Alternative targets for escaped cancers
Most forms of immunotherapy are based on specific white blood cells of the immune system, the T cells. These immune cells recognize cancer cells by virtue of small proteins and then can eliminate them. Cancer cells can remove these small proteins in order to prevent T cell recognition. My research demonstrated that this removal does have consequences and that alternative T cells come into play to target these seemingly invisible cancer cells. We call the alternative targets ‘TEIPP’. After many years of fundamental research, we now will test this knowledge in clinical trials aiming to raise T cell immunity against escaped cancers.

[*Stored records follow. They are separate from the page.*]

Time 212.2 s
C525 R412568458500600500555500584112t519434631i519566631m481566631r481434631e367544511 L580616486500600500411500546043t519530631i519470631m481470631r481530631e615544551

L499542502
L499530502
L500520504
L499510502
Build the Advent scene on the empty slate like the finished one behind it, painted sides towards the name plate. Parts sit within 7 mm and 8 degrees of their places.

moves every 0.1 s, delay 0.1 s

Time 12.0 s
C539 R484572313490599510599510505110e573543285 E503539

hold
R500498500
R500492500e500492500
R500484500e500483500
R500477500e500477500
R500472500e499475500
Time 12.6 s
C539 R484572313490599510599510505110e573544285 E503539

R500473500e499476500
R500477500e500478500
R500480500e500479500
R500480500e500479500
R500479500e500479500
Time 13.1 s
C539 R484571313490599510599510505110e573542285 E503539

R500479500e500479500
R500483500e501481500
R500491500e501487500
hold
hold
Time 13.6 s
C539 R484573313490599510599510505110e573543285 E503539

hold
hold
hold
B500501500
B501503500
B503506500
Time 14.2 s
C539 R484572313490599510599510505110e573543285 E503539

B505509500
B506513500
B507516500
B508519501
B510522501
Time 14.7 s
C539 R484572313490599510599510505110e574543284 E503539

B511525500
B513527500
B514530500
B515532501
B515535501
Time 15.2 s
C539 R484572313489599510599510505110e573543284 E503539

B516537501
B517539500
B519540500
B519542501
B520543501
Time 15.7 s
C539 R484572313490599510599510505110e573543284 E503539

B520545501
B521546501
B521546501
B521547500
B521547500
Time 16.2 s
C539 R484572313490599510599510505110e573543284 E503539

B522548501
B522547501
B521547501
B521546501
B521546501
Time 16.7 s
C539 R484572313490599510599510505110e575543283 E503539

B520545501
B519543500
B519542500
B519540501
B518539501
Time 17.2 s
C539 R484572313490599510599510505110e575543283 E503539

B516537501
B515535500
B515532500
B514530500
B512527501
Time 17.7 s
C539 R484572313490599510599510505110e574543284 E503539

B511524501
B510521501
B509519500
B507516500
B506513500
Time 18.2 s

A second research line resolves around inhibition of the T cell response. The immune suppressive molecule HLA-E is expressed by cancers to inhibit T cells. The surface receptor NKG2A/CD94 interacts with HLA-E and my research group was involved in the identification of this axis as a novel checkpoint in cancer immunity. During the coming years, blockade therapy of NKG2A will be tested in clinical trials. Interestingly, HLA-E can als inhibit other immune cells via alternative receptors, including LILRB1 and VISTA. Quite some basic questions concerning these molecules need to be answered during the years to come before we completely understand the central role of HLA-E in resistance to immunotherapy. Rational combinations with of several immune interventions will need to help cancer patients in the future.
Academic career
Thorbald van Hall studied BioMedical Sciences at the Leiden University. He started his PhD work in 1994 in the research group of Prof Dr CJM Melief in the LUMC. His research was geared towards the interaction of the immune system with cancer. He defended his thesis with the title ‘Identity and processing of CTL epitopes in murine tumors’ in 2000 at the University of Leiden. After his PhD he continued his career, somewhat unorthodox, in the same research group because he received a grant on one of his PhD research lines. This work was ultimately published in Nature Medicine. As a young researcher he won the CJ Kok award and received several education awards as a teacher. In 2005 he started working in the prestigious Karolinska Institute in Stockholm in the group of Prof Dr HG Ljunggren, an expert in the field of cancer and natural killer cells. In 2007, he became PI and obtained a staff position at the department of Clinical Oncology of the LUMC and in 2011 he became Associate Professor. Since June 2020 he is Professor of experimental tumorimmunology. Thorbald van Hall is member of the Dutch society of Immunology (NVVI) and the European and American societies of tumor immunologists (EATI and CIMT).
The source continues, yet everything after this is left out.